След, возможно, был и заячий. В следах Максик не сек ни хрена, что уж там говорить, корову от трактора отличил бы вряд ли. Это след был длинный, с характерным росчерком. Одна только закавыка…

— Это лось? — наивно спросил Максик.

Сержант обернулся, осклабился и несильно ткнул Максика ладонью в лоб.

— Сам ты лось. Ты вообще зайцев когда-нибудь видел?

— Ну да. В учебнике зоологии для пятого класса.

— В учебнике!

Оба бывалых охотника хохотнули.

— То когда было, — объяснил сержант. — Те зайцы уже давно тю-тю. Сейчас такие зайцы… Радиация, химическое загрязнение, твою мать. Сейчас заяц с сохатого ростом, зубищи у него — во!

Он развел руками в варежках, показывая, какие именно зубищи. Максик похолодел.

— Вы шутите, да?

— Какие шутки. Ружье я так, больше для вида взял. На этих зайцев охота простая. Подойдем ближе, обскажу подробности. А теперь давай, шевели ногами. Косой-то хромает. Подранили его, видать. Вон и кровью брызнуло.

Сержант ткнул рукавичным пальцем. Заячья кровь в рассветных сумерках была неприятно зеленой.


Залегли за грудой валежника. Впереди серела под снегом огромная гора свалки, между ней и лесом тянулась ничейная земля. Свалка была безжизненна — даже вороны не кружились над уступами гнили и мусора.

— Действуем как обычно, — инструктировал сержант. — Вовчик рассыпает приманку. Я ставлю мины… — В ответ на недоуменный взгляд Максика охотник хмыкнул: — Ну че таращищься? Обычные противопехотные чушки. Матерый заяц пудов пять будет, наступит — грохнет как миленькая. Ты станешь на шухере. Если увидишь косых, кричи и стреляй из берданки. Авось разбегутся. Мне с ними вплотную встречаться несподручно. Стрелять-то умеешь?

Макс неуверенно взвел курки.


Приманкой оказалась тухлая рыба. Недаром из рюкзака пованивало. Сейчас, на крепком и чистом морозе, завоняло еще сильнее. Впрочем, когда ветерком потянуло со свалки, рыбий дух перебило начисто. Максик зажал нос и зажмурил слезящиеся глаза. Интересно, думал он, а что с убитыми зайцами потом делать? Таксидермисту отдать на чучела? Есть такую убоину как-то не хотелось.

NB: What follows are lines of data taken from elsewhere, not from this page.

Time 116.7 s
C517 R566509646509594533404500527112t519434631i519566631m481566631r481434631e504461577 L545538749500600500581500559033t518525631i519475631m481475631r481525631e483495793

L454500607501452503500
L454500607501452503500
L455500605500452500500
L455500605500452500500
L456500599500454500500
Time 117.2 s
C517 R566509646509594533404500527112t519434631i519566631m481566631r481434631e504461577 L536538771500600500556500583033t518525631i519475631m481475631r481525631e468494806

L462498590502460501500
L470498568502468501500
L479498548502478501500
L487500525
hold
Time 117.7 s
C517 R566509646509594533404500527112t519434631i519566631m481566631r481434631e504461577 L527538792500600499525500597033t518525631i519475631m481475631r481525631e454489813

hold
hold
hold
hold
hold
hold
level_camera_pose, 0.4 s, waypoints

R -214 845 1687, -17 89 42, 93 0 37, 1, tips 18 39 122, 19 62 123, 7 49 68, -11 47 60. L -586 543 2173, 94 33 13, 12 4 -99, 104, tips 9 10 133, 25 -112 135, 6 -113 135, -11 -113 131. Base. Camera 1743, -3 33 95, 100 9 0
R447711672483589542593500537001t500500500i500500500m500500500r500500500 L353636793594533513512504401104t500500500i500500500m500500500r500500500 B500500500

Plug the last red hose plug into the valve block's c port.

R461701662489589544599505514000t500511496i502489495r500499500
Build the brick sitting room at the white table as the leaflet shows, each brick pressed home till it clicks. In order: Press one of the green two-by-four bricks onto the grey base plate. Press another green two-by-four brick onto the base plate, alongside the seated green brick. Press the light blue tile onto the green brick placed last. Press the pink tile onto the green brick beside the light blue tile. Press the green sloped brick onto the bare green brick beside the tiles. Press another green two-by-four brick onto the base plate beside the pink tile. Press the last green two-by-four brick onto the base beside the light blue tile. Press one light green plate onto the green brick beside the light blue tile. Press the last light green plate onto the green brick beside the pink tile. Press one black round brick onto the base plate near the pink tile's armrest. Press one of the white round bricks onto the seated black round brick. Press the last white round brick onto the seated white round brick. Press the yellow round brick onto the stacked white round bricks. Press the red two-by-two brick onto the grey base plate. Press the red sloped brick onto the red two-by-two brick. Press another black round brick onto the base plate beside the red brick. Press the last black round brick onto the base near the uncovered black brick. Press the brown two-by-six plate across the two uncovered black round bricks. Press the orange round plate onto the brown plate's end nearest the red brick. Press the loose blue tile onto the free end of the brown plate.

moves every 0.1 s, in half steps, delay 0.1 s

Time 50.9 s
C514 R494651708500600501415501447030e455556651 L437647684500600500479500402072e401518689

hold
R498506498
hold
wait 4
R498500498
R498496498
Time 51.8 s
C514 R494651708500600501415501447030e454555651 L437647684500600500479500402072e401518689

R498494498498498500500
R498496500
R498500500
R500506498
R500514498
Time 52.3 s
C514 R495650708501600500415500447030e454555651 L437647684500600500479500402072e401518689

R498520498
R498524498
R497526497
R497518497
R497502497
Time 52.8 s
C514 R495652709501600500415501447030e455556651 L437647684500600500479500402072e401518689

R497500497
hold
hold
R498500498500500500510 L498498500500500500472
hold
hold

Сержант поставил свои мины, замаскировал их снежком и присоединился к Максику и Вовке. Стали ждать. Время тянулось медленно. Вовчик достал из рюкзака термос, пластиковые чашки и разлил всем горький кофе. Кофе приятно парил на морозе, от теплого пластика согрелась рука. В снегу сидеть поначалу было холодно, а потом все теплей и теплей, как дома в мягком дедовском кресле… Веки Максика дрогнули, опустились. Он уже почти засыпал, когда Вовка ткнул его локтем в бок.

— Не спи, дурак, зайца пропустишь.

Макс дернулся и уставился на холм. С гребня ковыляло пугающее существо. Отдаленно оно напоминало зайца из учебника, но было раз в пять больше и шло, переваливаясь, то на двух, то на четырех ногах. Длинные уши косого настороженно подергивались. Заяц заметно хромал.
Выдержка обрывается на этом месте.